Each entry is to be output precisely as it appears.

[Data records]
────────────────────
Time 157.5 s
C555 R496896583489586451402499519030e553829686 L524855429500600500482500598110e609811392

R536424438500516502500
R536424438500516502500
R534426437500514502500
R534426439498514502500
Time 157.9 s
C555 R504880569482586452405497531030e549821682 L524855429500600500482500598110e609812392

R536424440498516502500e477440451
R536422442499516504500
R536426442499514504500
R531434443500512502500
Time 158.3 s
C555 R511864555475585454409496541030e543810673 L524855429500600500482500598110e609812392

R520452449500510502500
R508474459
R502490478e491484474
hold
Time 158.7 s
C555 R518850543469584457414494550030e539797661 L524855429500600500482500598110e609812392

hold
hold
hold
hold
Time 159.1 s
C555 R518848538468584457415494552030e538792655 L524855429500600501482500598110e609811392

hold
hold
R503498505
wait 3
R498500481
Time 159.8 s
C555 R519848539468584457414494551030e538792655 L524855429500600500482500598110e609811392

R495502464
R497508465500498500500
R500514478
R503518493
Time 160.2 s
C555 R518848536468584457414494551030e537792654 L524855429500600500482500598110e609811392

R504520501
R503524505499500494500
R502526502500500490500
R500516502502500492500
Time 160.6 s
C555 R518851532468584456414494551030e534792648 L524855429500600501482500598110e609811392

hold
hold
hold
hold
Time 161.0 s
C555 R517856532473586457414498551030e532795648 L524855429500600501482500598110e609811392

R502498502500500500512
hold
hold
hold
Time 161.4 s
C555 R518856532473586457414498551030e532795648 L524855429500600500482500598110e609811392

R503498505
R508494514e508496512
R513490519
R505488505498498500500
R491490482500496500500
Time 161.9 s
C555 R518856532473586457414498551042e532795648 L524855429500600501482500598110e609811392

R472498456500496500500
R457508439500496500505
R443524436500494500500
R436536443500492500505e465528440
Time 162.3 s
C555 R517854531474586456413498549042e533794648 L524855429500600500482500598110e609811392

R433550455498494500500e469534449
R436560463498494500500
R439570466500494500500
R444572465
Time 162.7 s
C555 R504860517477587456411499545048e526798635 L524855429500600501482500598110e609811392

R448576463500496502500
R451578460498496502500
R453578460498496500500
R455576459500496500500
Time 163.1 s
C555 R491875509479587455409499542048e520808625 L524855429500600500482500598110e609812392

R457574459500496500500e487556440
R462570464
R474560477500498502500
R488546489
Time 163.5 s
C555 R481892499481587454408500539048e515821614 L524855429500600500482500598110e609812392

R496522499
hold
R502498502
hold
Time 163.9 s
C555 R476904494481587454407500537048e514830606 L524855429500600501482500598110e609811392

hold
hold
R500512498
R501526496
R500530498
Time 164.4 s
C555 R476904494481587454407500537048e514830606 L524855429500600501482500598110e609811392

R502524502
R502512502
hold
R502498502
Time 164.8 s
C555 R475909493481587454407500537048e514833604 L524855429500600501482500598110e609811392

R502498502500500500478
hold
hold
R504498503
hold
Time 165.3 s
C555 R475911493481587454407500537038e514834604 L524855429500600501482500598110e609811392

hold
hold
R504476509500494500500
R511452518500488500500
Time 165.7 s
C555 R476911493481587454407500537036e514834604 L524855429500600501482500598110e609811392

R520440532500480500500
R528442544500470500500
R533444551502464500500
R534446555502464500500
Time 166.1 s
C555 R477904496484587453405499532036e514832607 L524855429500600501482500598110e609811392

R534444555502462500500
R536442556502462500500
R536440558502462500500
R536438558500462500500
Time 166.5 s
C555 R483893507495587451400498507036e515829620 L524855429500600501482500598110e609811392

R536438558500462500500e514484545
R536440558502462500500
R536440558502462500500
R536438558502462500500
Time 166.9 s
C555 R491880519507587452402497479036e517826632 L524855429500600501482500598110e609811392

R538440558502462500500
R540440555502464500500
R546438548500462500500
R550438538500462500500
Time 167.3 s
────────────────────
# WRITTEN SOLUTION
Time 157.5 s
C555 R496896583489586451402499519030e553829686 L524855429500600500482500598110e609811392

R536424438500516502500
R536424438500516502500
R534426437500514502500
R534426439498514502500
Time 157.9 s
C555 R504880569482586452405497531030e549821682 L524855429500600500482500598110e609812392

R536424440498516502500e477440451
R536422442499516504500
R536426442499514504500
R531434443500512502500
Time 158.3 s
C555 R511864555475585454409496541030e543810673 L524855429500600500482500598110e609812392

R520452449500510502500
R508474459
R502490478e491484474
hold
Time 158.7 s
C555 R518850543469584457414494550030e539797661 L524855429500600500482500598110e609812392

hold
hold
hold
hold
Time 159.1 s
C555 R518848538468584457415494552030e538792655 L524855429500600501482500598110e609811392

hold
hold
R503498505
wait 3
R498500481
Time 159.8 s
C555 R519848539468584457414494551030e538792655 L524855429500600500482500598110e609811392

R495502464
R497508465500498500500
R500514478
R503518493
Time 160.2 s
C555 R518848536468584457414494551030e537792654 L524855429500600500482500598110e609811392

R504520501
R503524505499500494500
R502526502500500490500
R500516502502500492500
Time 160.6 s
C555 R518851532468584456414494551030e534792648 L524855429500600501482500598110e609811392

hold
hold
hold
hold
Time 161.0 s
C555 R517856532473586457414498551030e532795648 L524855429500600501482500598110e609811392

R502498502500500500512
hold
hold
hold
Time 161.4 s
C555 R518856532473586457414498551030e532795648 L524855429500600500482500598110e609811392

R503498505
R508494514e508496512
R513490519
R505488505498498500500
R491490482500496500500
Time 161.9 s
C555 R518856532473586457414498551042e532795648 L524855429500600501482500598110e609811392

R472498456500496500500
R457508439500496500505
R443524436500494500500
R436536443500492500505e465528440
Time 162.3 s
C555 R517854531474586456413498549042e533794648 L524855429500600500482500598110e609811392

R433550455498494500500e469534449
R436560463498494500500
R439570466500494500500
R444572465
Time 162.7 s
C555 R504860517477587456411499545048e526798635 L524855429500600501482500598110e609811392

R448576463500496502500
R451578460498496502500
R453578460498496500500
R455576459500496500500
Time 163.1 s
C555 R491875509479587455409499542048e520808625 L524855429500600500482500598110e609812392

R457574459500496500500e487556440
R462570464
R474560477500498502500
R488546489
Time 163.5 s
C555 R481892499481587454408500539048e515821614 L524855429500600500482500598110e609812392

R496522499
hold
R502498502
hold
Time 163.9 s
C555 R476904494481587454407500537048e514830606 L524855429500600501482500598110e609811392

hold
hold
R500512498
R501526496
R500530498
Time 164.4 s
C555 R476904494481587454407500537048e514830606 L524855429500600501482500598110e609811392

R502524502
R502512502
hold
R502498502
Time 164.8 s
C555 R475909493481587454407500537048e514833604 L524855429500600501482500598110e609811392

R502498502500500500478
hold
hold
R504498503
hold
Time 165.3 s
C555 R475911493481587454407500537038e514834604 L524855429500600501482500598110e609811392

hold
hold
R504476509500494500500
R511452518500488500500
Time 165.7 s
C555 R476911493481587454407500537036e514834604 L524855429500600501482500598110e609811392

R520440532500480500500
R528442544500470500500
R533444551502464500500
R534446555502464500500
Time 166.1 s
C555 R477904496484587453405499532036e514832607 L524855429500600501482500598110e609811392

R534444555502462500500
R536442556502462500500
R536440558502462500500
R536438558500462500500
Time 166.5 s
C555 R483893507495587451400498507036e515829620 L524855429500600501482500598110e609811392

R536438558500462500500e514484545
R536440558502462500500
R536440558502462500500
R536438558502462500500
Time 166.9 s
C555 R491880519507587452402497479036e517826632 L524855429500600501482500598110e609811392

R538440558502462500500
R540440555502464500500
R546438548500462500500
R550438538500462500500
Time 167.3 s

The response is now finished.